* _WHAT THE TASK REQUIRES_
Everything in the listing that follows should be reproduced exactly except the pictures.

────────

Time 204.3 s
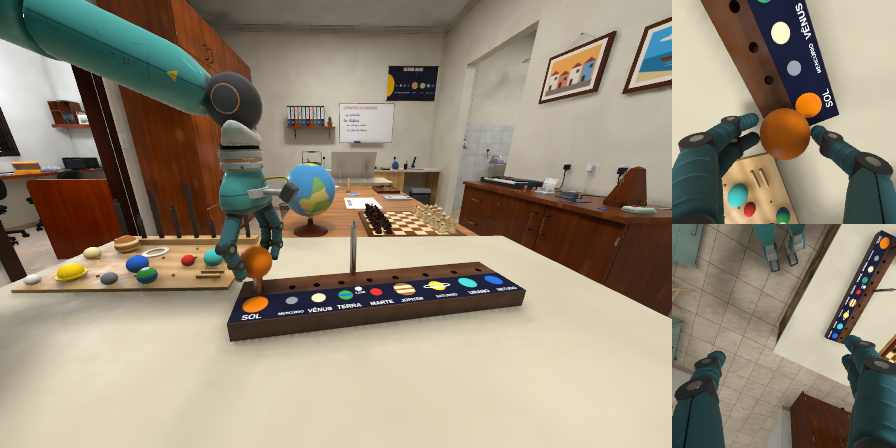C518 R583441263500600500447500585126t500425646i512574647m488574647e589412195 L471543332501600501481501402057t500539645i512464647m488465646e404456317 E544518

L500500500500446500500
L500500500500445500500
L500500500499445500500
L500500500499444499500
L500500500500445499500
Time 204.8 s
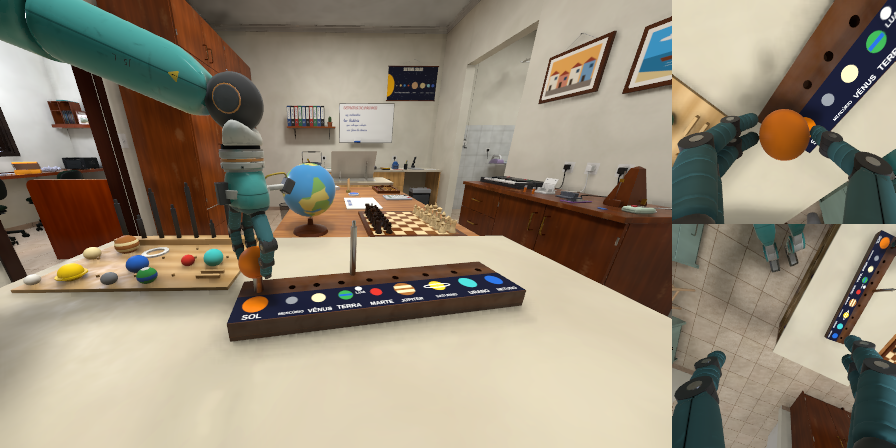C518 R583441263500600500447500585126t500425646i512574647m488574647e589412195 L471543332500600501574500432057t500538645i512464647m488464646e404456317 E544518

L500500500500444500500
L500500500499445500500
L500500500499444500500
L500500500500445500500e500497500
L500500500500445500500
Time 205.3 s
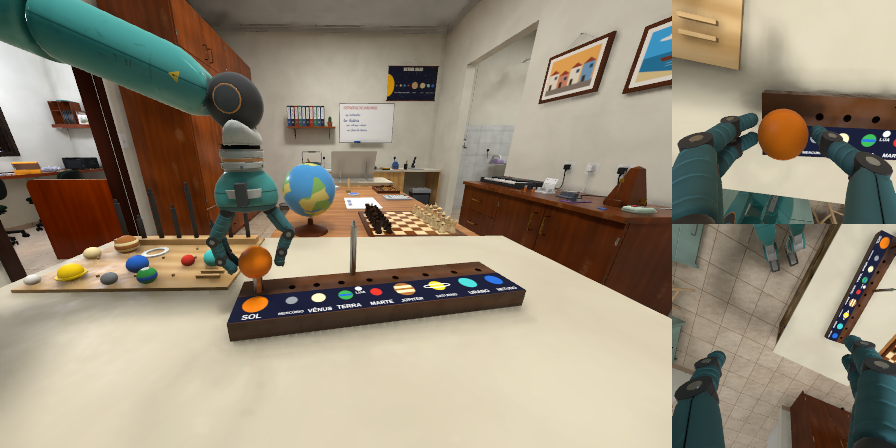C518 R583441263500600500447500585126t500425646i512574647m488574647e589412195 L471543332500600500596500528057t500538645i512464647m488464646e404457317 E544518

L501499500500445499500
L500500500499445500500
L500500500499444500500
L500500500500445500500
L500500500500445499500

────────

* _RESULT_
Time 204.3 s
C518 R583441263500600500447500585126t500425646i512574647m488574647e589412195 L471543332501600501481501402057t500539645i512464647m488465646e404456317 E544518

L500500500500446500500
L500500500500445500500
L500500500499445500500
L500500500499444499500
L500500500500445499500
Time 204.8 s
C518 R583441263500600500447500585126t500425646i512574647m488574647e589412195 L471543332500600501574500432057t500538645i512464647m488464646e404456317 E544518

L500500500500444500500
L500500500499445500500
L500500500499444500500
L500500500500445500500e500497500
L500500500500445500500
Time 205.3 s
C518 R583441263500600500447500585126t500425646i512574647m488574647e589412195 L471543332500600500596500528057t500538645i512464647m488464646e404457317 E544518

L501499500500445499500
L500500500499445500500
L500500500499444500500
L500500500500445500500
L500500500500445499500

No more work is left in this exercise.